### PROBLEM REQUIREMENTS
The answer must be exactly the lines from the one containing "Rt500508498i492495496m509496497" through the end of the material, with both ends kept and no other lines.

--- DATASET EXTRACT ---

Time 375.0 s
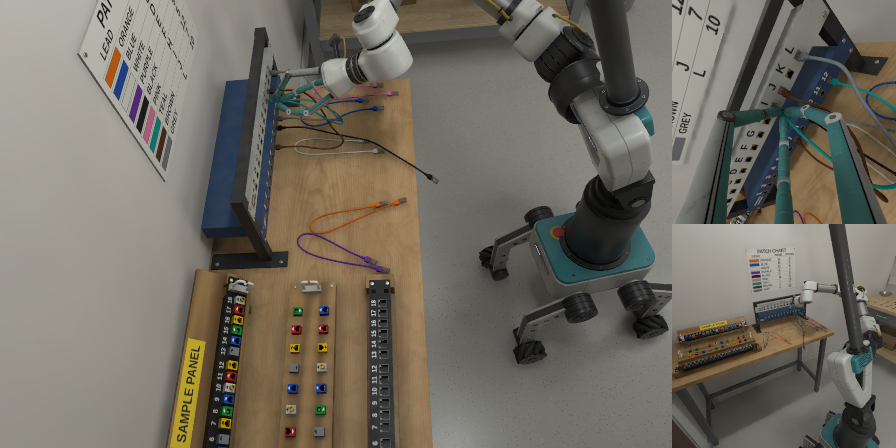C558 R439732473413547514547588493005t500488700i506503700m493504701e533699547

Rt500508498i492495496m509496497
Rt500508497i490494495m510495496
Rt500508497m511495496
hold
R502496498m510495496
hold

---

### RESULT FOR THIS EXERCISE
Rt500508498i492495496m509496497
Rt500508497i490494495m510495496
Rt500508497m511495496
hold
R502496498m510495496
hold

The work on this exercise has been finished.